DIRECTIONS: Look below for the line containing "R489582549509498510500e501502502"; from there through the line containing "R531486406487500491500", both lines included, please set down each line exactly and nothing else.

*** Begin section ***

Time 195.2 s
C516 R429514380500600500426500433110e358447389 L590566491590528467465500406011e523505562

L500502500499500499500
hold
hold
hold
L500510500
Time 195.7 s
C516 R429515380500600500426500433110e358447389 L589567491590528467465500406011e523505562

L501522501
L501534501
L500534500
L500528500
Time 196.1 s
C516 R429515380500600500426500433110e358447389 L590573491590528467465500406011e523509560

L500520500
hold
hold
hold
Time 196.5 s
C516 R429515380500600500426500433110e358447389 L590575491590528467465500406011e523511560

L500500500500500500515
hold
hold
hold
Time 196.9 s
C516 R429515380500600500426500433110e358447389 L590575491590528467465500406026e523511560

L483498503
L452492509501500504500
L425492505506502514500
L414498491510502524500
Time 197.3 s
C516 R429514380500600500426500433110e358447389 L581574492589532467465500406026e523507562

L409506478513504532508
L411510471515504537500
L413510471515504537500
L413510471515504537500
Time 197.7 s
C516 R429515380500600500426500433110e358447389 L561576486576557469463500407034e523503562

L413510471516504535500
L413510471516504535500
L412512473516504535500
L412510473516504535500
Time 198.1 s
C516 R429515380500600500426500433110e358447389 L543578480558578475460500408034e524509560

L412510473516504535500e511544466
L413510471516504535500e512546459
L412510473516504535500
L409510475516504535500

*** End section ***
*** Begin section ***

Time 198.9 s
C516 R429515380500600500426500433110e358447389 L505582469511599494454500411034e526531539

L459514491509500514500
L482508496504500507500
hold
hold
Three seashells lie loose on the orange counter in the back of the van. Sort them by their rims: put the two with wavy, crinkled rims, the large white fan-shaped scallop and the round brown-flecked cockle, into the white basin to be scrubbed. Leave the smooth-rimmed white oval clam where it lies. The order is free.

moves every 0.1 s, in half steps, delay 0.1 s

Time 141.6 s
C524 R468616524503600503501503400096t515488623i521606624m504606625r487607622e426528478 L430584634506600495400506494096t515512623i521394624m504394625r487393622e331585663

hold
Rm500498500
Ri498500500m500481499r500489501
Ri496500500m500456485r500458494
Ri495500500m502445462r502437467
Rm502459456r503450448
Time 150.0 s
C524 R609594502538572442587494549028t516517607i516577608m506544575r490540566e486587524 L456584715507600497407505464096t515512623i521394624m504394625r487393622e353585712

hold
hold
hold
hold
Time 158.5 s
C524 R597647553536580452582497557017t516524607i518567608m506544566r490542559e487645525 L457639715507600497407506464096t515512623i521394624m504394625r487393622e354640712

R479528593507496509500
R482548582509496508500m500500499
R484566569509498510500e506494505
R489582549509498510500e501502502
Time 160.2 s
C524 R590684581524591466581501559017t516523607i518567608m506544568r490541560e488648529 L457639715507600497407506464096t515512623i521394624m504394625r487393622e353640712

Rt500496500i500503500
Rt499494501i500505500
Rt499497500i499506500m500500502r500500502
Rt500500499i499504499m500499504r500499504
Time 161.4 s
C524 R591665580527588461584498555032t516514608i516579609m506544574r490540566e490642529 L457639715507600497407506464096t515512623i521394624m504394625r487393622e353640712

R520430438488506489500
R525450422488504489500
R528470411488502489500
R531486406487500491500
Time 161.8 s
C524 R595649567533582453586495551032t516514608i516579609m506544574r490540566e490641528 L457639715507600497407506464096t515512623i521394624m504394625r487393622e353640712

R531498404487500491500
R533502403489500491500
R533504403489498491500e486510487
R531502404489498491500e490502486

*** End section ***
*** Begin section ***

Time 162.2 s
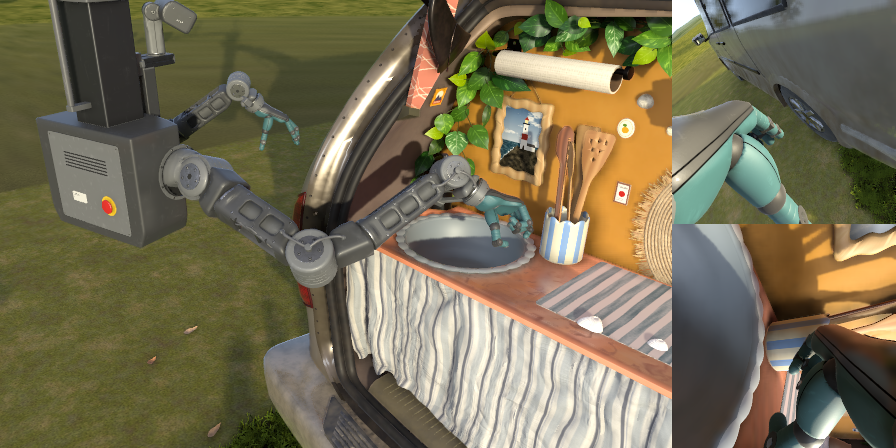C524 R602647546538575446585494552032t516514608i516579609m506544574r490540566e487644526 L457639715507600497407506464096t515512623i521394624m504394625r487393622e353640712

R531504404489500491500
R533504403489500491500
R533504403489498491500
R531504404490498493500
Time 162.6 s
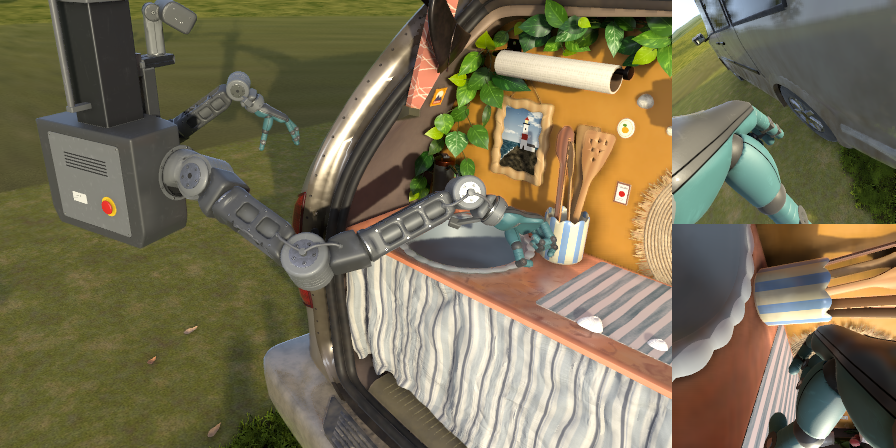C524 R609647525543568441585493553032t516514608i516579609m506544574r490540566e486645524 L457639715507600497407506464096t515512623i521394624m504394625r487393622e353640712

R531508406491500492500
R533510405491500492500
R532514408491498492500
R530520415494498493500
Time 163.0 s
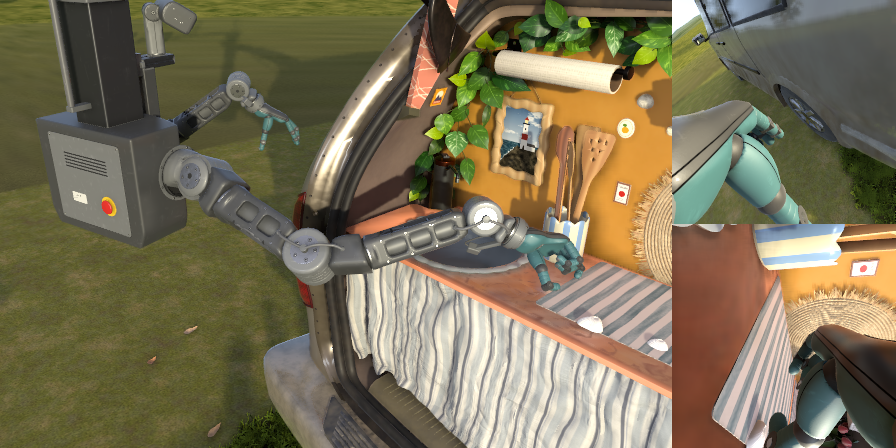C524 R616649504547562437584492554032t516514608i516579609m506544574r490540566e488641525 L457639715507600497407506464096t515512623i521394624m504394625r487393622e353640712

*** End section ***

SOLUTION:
R489582549509498510500e501502502
Time 160.2 s
C524 R590684581524591466581501559017t516523607i518567608m506544568r490541560e488648529 L457639715507600497407506464096t515512623i521394624m504394625r487393622e353640712

Rt500496500i500503500
Rt499494501i500505500
Rt499497500i499506500m500500502r500500502
Rt500500499i499504499m500499504r500499504
Time 161.4 s
C524 R591665580527588461584498555032t516514608i516579609m506544574r490540566e490642529 L457639715507600497407506464096t515512623i521394624m504394625r487393622e353640712

R520430438488506489500
R525450422488504489500
R528470411488502489500
R531486406487500491500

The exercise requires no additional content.